Dengue y virus respiratorios: refuerzan la vigilancia y adelantan la campaña antigripal ante un escenario sanitario cambiante

La situación epidemiológica en América Latina muestra señales de alerta que obligan a reforzar las estrategias de prevención y vigilancia sanitaria. La circulación de dengue y chikunguña en países limítrofes, sumada al inicio cada vez más temprano de la temporada de virus respiratorios, llevó a autoridades sanitarias y especialistas a insistir en la importancia de anticipar medidas para reducir el impacto de posibles brotes durante 2026.

Por Dr. Daniel Cassola

En este contexto, uno de los focos de atención se concentra en el norte argentino, donde la dinámica epidemiológica está estrechamente vinculada a lo que ocurre en las zonas fronterizas. En la región limítrofe entre Argentina y Bolivia, equipos de salud de ambos países realizaron reuniones de coordinación para analizar la evolución de las enfermedades transmitidas por mosquitos y fortalecer los mecanismos de respuesta.

Datos sanitarios del sur de Bolivia indican que en lo que va del año se confirmaron más de un centenar de casos en localidades cercanas a la frontera, además de algunos contagios importados de dengue. A esto se suma que el departamento de Santa Cruz acumula más de 3.000 casos de chikunguña, una situación que incrementa el nivel de vigilancia debido al tránsito permanente de personas entre ambos países.

Como resultado de los encuentros técnicos, se acordó intensificar el trabajo conjunto entre hospitales y equipos de salud de las zonas de frontera, ampliar las capacitaciones y fortalecer el intercambio de información epidemiológica en tiempo real. También se prevé una nueva reunión binacional en las próximas semanas para evaluar la evolución de los casos y ajustar las estrategias de control.

La preocupación no se limita a la región fronteriza. A nivel continental, las autoridades sanitarias advierten que el dengue sigue representando uno de los principales desafíos de salud pública. Durante 2025 se notificaron más de 4,4 millones de casos sospechosos en las Américas, con más de 1,6 millones confirmados, miles de casos graves y más de dos mil fallecimientos.

En lo que va de 2026, los registros muestran un descenso en comparación con el mismo período del año anterior. Hasta finales de enero se reportaron más de 120.000 casos sospechosos y más de 22.000 confirmados. Sin embargo, los especialistas señalan que la situación puede modificarse rápidamente debido a la circulación simultánea de distintos serotipos del virus, lo que mantiene el riesgo de brotes y formas graves de la enfermedad.

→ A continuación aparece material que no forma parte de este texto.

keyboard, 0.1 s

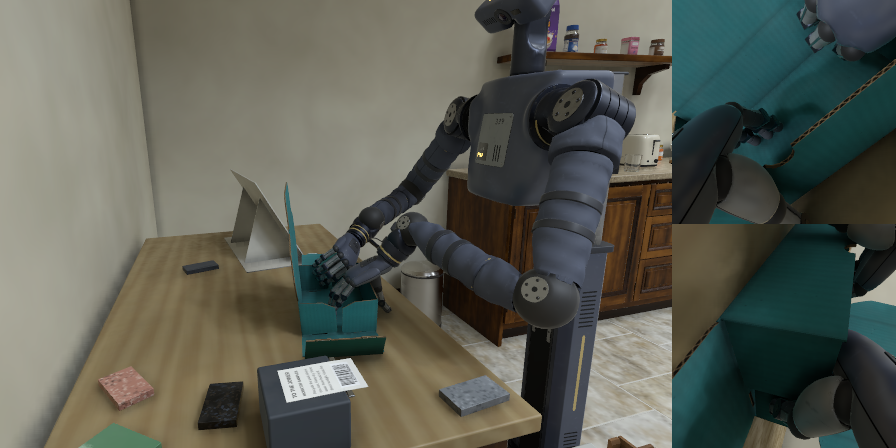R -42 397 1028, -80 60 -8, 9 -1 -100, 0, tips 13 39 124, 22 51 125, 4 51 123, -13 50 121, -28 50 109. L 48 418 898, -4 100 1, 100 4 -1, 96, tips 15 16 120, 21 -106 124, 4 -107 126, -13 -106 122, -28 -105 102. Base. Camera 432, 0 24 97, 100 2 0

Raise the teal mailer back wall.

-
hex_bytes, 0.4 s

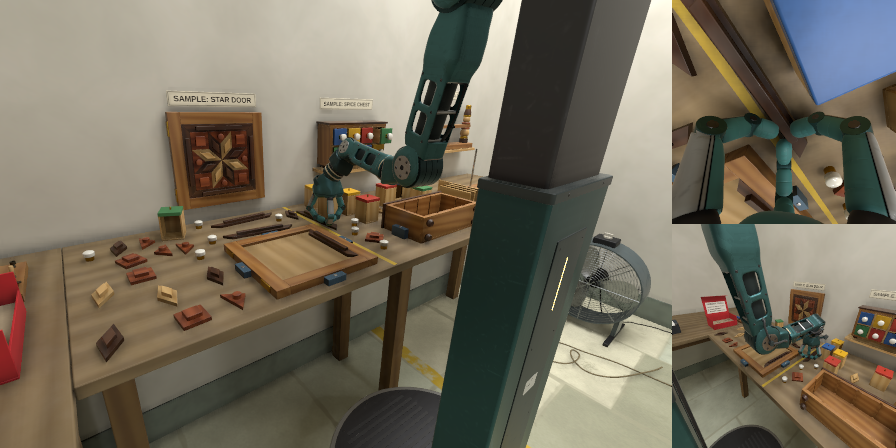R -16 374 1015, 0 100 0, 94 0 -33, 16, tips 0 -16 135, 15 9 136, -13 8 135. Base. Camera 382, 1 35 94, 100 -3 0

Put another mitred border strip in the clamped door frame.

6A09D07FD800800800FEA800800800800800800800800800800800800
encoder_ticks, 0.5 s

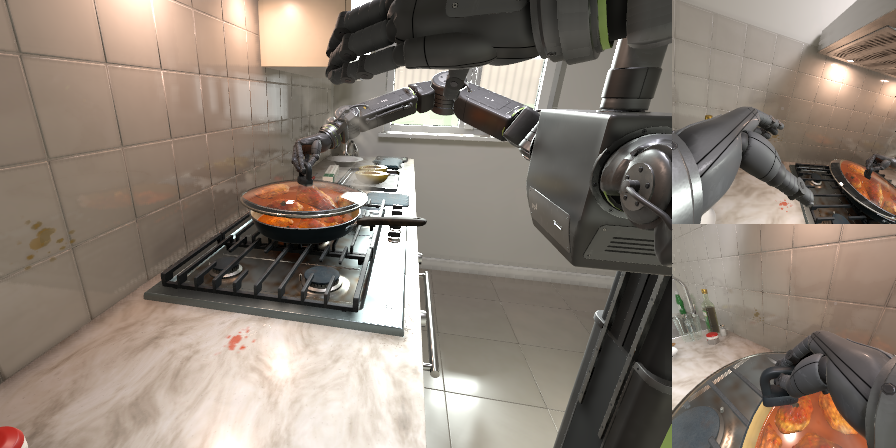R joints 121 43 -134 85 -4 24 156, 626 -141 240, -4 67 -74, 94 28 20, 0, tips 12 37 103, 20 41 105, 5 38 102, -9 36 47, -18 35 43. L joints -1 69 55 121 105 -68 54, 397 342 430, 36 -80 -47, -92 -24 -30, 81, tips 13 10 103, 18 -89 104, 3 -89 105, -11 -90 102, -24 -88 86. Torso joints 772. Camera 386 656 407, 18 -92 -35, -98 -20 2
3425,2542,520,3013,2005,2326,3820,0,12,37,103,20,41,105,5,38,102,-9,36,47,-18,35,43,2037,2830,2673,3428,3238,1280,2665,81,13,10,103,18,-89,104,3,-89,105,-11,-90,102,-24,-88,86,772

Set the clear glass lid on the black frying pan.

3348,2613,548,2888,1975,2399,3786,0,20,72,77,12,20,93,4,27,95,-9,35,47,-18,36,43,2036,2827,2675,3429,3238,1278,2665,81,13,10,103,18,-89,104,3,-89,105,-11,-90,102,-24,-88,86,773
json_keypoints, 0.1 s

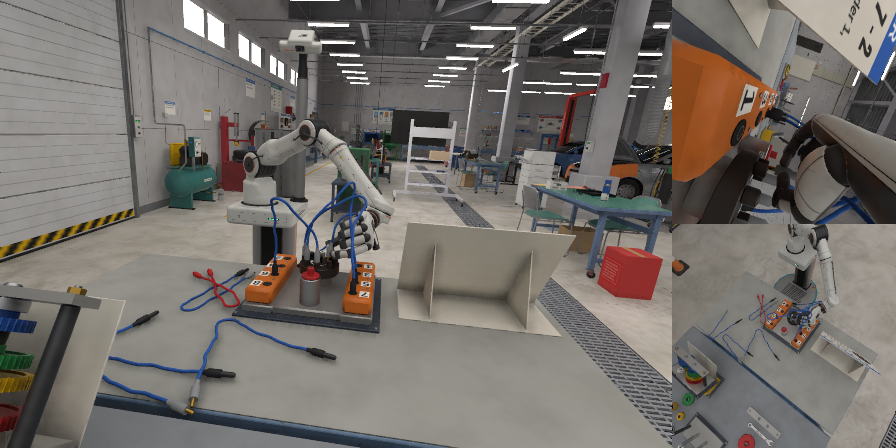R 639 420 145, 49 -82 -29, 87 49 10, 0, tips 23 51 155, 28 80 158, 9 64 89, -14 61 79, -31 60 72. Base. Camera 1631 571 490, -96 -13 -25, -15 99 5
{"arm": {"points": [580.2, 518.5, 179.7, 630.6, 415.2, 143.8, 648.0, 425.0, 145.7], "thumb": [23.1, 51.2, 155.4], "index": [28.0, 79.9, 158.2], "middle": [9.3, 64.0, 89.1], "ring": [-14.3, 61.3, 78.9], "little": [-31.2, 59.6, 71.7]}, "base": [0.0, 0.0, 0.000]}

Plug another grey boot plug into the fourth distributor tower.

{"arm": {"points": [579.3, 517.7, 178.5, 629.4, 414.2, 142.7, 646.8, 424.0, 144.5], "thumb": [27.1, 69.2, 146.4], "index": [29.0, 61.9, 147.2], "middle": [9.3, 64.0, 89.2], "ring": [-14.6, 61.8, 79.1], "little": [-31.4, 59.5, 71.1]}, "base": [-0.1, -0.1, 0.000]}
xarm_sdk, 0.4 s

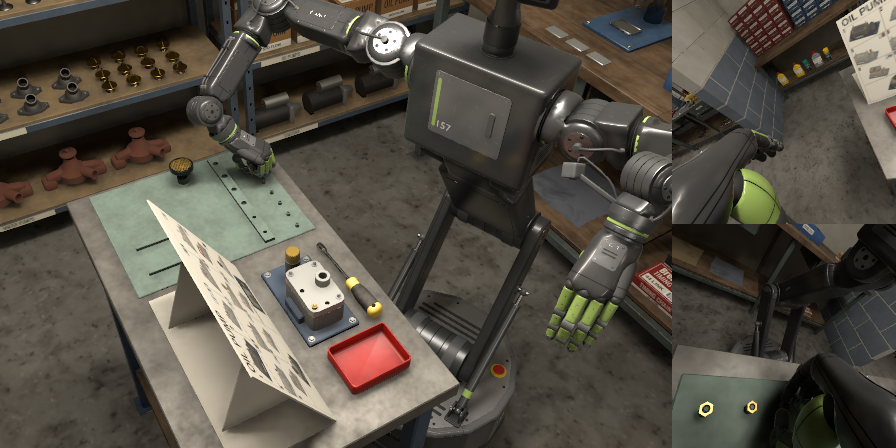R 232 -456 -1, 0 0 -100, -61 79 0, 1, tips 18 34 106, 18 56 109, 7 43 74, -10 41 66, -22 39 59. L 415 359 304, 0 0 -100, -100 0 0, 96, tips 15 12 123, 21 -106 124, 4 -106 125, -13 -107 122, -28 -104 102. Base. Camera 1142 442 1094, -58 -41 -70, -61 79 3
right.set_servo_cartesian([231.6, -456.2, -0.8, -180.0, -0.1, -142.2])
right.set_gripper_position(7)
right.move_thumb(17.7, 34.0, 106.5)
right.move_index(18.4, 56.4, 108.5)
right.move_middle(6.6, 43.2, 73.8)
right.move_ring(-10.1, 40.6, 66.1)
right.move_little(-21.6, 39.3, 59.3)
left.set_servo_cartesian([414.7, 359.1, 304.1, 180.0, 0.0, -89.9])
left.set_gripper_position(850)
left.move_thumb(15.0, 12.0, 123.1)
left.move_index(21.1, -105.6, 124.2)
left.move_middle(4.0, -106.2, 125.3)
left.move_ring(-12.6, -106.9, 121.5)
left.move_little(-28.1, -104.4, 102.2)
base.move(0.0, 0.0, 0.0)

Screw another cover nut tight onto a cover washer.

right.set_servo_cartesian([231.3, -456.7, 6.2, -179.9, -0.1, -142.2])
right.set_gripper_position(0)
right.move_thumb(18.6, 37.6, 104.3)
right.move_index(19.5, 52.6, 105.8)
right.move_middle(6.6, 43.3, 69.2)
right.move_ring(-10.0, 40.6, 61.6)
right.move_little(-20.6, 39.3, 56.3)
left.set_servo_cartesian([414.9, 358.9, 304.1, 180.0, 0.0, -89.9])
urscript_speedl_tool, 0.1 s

En paralelo a la vigilancia de enfermedades transmitidas por mosquitos, el sistema sanitario también se prepara para la temporada de virus respiratorios. En los últimos años se observó que estos patógenos comienzan a circular antes de lo habitual, lo que llevó a adelantar la campaña de vacunación antigripal en 2026.

El objetivo es lograr una mayor cobertura de inmunización antes de que se produzca el pico de transmisión, especialmente entre los grupos más vulnerables. La vacunación continúa siendo una herramienta clave para reducir las complicaciones graves asociadas a la gripe y aliviar la presión sobre los servicios de salud.

Especialistas en enfermedades infecciosas destacan que los escenarios epidemiológicos actuales pueden cambiar con rapidez, por lo que la vigilancia activa y la coordinación entre jurisdicciones resultan fundamentales para detectar tempranamente cambios en la circulación viral.

La coexistencia de dengue, chikunguña y virus respiratorios representa un desafío adicional para los sistemas sanitarios, que deben responder simultáneamente a distintos tipos de enfermedades. En este contexto, los expertos recomiendan combinar estrategias: vacunación cuando corresponde, diagnóstico temprano y medidas de prevención sostenidas.

En el caso del dengue, la participación de la comunidad sigue siendo un componente central. Eliminar recipientes que acumulen agua, limpiar canaletas, mantener tapados los tanques y evitar criaderos del mosquito transmisor son acciones fundamentales para reducir el riesgo de contagio.

A estas medidas se suman el uso de repelentes, la instalación de mosquiteros en puertas y ventanas y la consulta médica ante síntomas como fiebre, dolores musculares o sarpullido.